There are some more recent examples of Riyadh’s game amid military and technical cooperation of Russia and Iran. Before the June meeting of the Russian leader and the Saudi Crown Prince in 2015, Riyadh took an interest in Iskander-E short-range ballistic missile systems. In response, Rosoboronexport, the sole state intermediary agency for Russia’s exports/imports of defense-related products, technologies and services, expressed readiness to supply the missile systems. Though Iran would not be happy, if Russia had supplied Iskanders then. (1)

Neither had Saudi Arabia made the promised multibillion investments in Russia’s economy. In 2015, Russian Direct Investment Fund and Public Investment Fund (PIF) of Saudi Arabia made an agreement on $10 billion capital investments (over 25 projects in various sectors of Russian economy), but there are problems at least with promptness of the investments. It was reported in April that joint projects for $3 billion will be launched under the given agreement by the end of 2017. So far, only $600 million have been invested out of the promised $10 billion.

The only area where the sides made specific actions is perhaps the global pact to reduce oil recovery. Experts suppose that the world’s two biggest oil producers will start out from this very point when seeking for more areas of cooperation.

Some western analysts even link Russia’s successful entry into the Middle East region with relevant permission by Saudi Arabia, which is called the “gatekeeper to Mideast” (2).
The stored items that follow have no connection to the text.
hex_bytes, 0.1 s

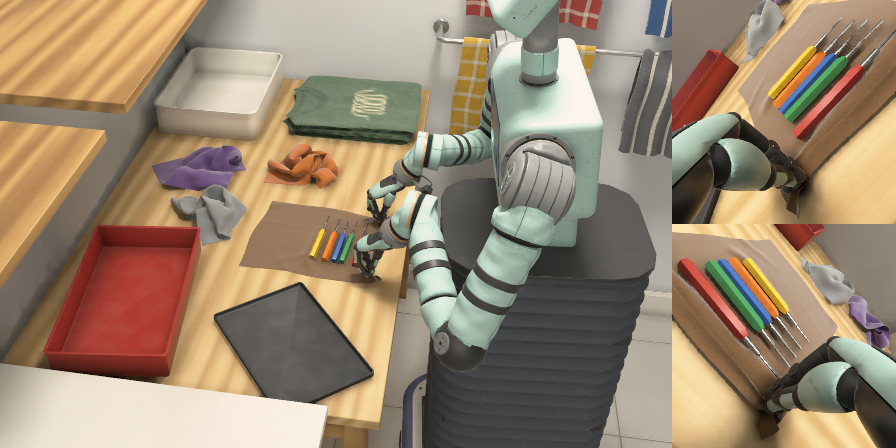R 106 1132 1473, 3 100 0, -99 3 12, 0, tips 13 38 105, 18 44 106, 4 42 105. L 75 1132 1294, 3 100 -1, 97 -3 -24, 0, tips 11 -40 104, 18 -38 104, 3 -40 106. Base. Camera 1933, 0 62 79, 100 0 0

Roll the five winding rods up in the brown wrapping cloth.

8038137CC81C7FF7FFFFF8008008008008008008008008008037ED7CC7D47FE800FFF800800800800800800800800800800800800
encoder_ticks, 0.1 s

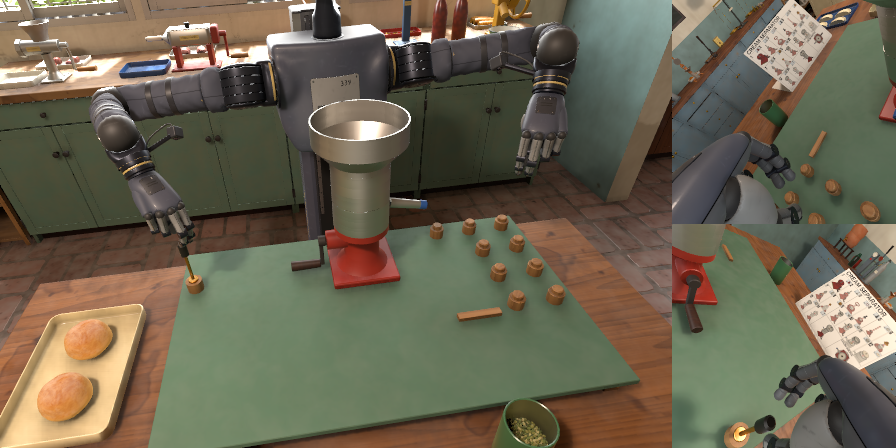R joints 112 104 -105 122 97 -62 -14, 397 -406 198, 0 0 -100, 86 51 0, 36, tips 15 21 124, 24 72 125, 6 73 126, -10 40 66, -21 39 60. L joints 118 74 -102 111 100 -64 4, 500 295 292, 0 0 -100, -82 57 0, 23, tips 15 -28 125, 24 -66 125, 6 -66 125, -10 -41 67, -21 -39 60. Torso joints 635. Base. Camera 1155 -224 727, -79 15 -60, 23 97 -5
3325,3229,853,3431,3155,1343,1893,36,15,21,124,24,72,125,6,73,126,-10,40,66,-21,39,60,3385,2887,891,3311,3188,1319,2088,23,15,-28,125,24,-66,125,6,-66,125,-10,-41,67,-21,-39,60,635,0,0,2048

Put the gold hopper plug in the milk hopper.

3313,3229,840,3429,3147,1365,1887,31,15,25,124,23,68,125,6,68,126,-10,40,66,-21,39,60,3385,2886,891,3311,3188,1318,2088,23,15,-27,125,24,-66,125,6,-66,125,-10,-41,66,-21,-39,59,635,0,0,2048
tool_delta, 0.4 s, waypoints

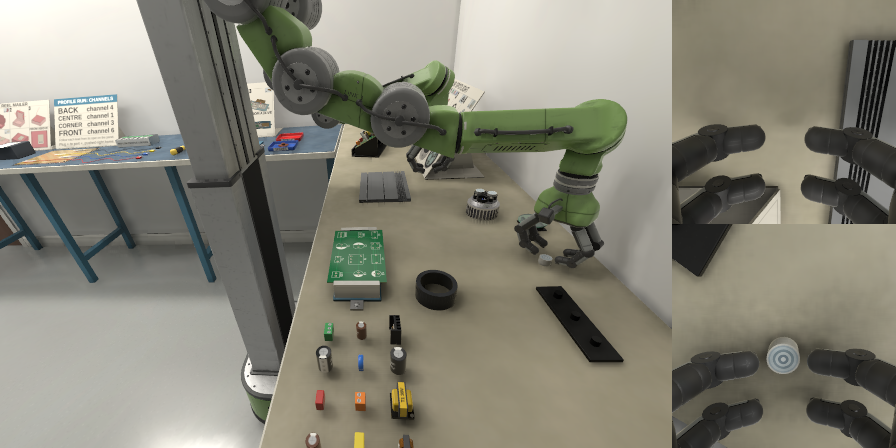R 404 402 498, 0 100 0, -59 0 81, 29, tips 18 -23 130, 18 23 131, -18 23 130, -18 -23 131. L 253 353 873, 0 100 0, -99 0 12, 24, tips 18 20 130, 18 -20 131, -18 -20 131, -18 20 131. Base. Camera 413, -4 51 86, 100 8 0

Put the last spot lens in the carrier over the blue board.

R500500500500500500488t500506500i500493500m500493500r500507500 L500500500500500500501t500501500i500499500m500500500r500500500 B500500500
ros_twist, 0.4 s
They say Riyadh may decide to open that “Gate” and “let Moscow in.”

No need to go into the weak points of this theory. Suffice it to say that Russia did not “enter” but returned to the Middle East in 2015 and perhaps against the will of the Saudi monarchy. Besides, the role of Saudi Arabia in the current geopolitical processes in the Greater Middle East is certainly overestimated. Crisis around Qatar made Riyadh realize the need to settle the problems inside the Arab world and stop cherishing illusions about “holding the keys to” the region. Moscow has built close relations with the key actors in the Arab world without the help of Riyadh. At least look at the current level of Russia’s ties with Egypt, Jordan, UAE and others.

The Russian-Saudi relations have reached a certain “growth limit” and it is time for Riyadh to create more conditions for a breakthrough. Meantime, Saudis prefer well-thought and slow actions when it comes to the interests of Big Powers. Actually, the “landmark visit” by King Salman will not lead to any significant changes either in the bilateral relations or in the geopolitical situation. There are still too many external obstacles to real partnership of Russia and Saudi Arabia and the sides seem not ready to eliminate them yet.

(1) During the last 20 years, Saudi Arabia several times requested large lots of Russian arms. The first time they did it in 1996, requesting arms for $1.5 billion (given repeated inflation, that amount is equivalent to $10 billion now). In mid-2000s, Rosoboronexport management announced a package of deals for several billion dollars. Saudis had an intention to buy Mi-17 and Mi-35 helicopters, BMP-3 armored vehicles, and T-90 tanks. The advanced model of the Russian tanks was successfully tested at Saudi polygons. In 2007-2009, Russia prepared a big package (about $4 billion) of proposals for supply of Saudi Arabia: 150 pieces of T-90C tanks, 30 helicopters Mi-35M and Mi-28NE, 120 Mi-17 transport helicopters, up to 250 BMP-3 armored vehicles, and missile systems (S-300PMU-2 Favorit, BukM2-E and Pantsir-S1).

2) Paul J. Saunders, Russia sees Saudi Arabia as 'gatekeeper' to Mideast // Al Monitor, September 17, 2017.